Die griechische Regierung habe wohl bei der EU „keine Chance gehabt“. „Jetzt übernehmen große Konzerne wie Fraport die Flughäfen“, fuhr Anne fort. „Da wird doch klar, warum der Schäuble so handelt. Es geht um den Ausverkauf Griechenlands. Jetzt können sich die Mächtigen bedienen und sich alles holen, was sie wollen.“

Anne stimmt zu, dass Griechenland ein Testfeld für Angriffe der Herrschenden auch in andern Ländern sei. „Ja, selbstverständlich. Erst haben sie die Portugiesen kleingekriegt, dann die Spanier, jetzt beißen sich die Griechen die Zähne aus, und wir können die Nächsten sein. Wir sitzen alle im gleichen Boot, das geht uns genauso an.“ Dann erwähnt sie die Aufrüstung, die zurzeit Milliarden verschlingt: „Im Moment sehe ich vor allem die Kriegsvorbereitungen als größte Gefahr.“

Auf den Vorschlag, dass sich Arbeiter international zusammenschließen sollen, um sich gegen das Finanzkapital zu verteidigen, sagt Anne: „Ja, wir brauchen eine Alternative.

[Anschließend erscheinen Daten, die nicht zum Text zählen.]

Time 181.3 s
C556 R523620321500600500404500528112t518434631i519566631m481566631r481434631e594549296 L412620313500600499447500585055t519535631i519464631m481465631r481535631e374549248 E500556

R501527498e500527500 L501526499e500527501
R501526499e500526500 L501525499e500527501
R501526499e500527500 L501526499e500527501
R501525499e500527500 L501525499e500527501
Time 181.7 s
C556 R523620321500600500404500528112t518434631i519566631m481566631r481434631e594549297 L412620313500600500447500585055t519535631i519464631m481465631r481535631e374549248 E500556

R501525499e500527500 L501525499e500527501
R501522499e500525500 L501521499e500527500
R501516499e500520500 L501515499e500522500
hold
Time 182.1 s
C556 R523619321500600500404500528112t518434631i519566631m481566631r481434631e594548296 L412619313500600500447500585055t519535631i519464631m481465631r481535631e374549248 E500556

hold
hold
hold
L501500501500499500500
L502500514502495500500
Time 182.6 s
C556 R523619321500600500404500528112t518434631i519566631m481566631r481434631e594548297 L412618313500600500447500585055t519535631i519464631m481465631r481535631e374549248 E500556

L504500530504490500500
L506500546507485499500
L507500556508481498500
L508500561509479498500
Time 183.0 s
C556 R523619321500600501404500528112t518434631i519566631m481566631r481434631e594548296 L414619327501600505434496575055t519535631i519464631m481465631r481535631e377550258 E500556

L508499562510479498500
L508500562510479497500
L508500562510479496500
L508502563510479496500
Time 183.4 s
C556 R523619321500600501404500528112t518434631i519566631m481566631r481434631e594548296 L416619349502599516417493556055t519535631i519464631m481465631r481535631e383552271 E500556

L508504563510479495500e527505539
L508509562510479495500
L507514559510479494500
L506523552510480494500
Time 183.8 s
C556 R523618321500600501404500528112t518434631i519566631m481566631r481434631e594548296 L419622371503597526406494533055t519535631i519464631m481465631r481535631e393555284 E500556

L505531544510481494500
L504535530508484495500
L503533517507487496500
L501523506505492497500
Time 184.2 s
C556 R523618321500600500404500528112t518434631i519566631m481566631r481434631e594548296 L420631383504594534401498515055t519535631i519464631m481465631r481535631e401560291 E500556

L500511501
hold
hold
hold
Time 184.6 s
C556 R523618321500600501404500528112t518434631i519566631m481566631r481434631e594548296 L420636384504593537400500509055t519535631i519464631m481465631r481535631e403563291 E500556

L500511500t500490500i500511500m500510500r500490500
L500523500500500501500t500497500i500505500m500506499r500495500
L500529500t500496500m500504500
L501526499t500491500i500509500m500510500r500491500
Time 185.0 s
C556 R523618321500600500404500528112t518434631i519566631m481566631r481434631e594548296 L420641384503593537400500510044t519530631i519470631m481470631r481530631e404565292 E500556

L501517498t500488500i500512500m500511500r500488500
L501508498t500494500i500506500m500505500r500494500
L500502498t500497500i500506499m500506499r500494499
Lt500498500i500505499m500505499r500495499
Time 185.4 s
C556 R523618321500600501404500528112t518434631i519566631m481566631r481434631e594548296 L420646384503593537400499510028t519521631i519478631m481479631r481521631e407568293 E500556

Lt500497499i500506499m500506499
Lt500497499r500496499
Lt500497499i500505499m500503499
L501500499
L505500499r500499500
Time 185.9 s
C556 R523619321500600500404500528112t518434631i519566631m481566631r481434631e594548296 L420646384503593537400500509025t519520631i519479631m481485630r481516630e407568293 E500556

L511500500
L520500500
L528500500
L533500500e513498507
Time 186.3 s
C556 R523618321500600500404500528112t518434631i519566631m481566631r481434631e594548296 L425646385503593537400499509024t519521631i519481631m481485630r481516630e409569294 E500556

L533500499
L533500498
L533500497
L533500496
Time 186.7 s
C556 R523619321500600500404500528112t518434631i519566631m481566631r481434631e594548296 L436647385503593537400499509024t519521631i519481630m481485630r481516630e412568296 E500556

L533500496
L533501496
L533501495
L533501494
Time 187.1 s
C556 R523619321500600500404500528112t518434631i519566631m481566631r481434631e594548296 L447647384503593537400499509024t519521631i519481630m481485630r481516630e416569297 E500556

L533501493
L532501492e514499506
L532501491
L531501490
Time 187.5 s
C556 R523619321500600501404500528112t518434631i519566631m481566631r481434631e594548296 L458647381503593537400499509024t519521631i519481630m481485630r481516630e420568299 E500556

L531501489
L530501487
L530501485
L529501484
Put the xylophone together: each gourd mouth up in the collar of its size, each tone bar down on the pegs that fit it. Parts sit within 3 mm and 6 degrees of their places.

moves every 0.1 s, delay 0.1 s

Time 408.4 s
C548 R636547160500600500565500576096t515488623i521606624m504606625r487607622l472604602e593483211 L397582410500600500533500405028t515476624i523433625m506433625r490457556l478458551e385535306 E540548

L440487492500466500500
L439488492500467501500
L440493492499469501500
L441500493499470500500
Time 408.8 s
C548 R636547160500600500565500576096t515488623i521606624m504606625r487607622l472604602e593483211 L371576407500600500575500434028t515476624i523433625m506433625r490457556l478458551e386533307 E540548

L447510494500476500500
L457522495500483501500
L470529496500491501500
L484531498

Der Grundgedanke, der passt, den würde ich so auch unterstützen.“

Hannelore

Hannelore hört sich die Diskussionen am Infostand über die sozialen Angriffe auf die griechischen Arbeiter eine Weile an. Während die aktuellen Kriegsvorbereitungen der deutschen Regierung zur Sprache kommen, meldet sie sich zu Wort und sagt, für sie sei das Allerwichtigste, „dass es keinen Krieg mehr gibt!“ Dann erzählt sie, sie könne sich noch an den Zweiten Weltkrieg erinnern, bei dem sie als kleines Kind die schlimmen Luftangriffe miterlebt hatte.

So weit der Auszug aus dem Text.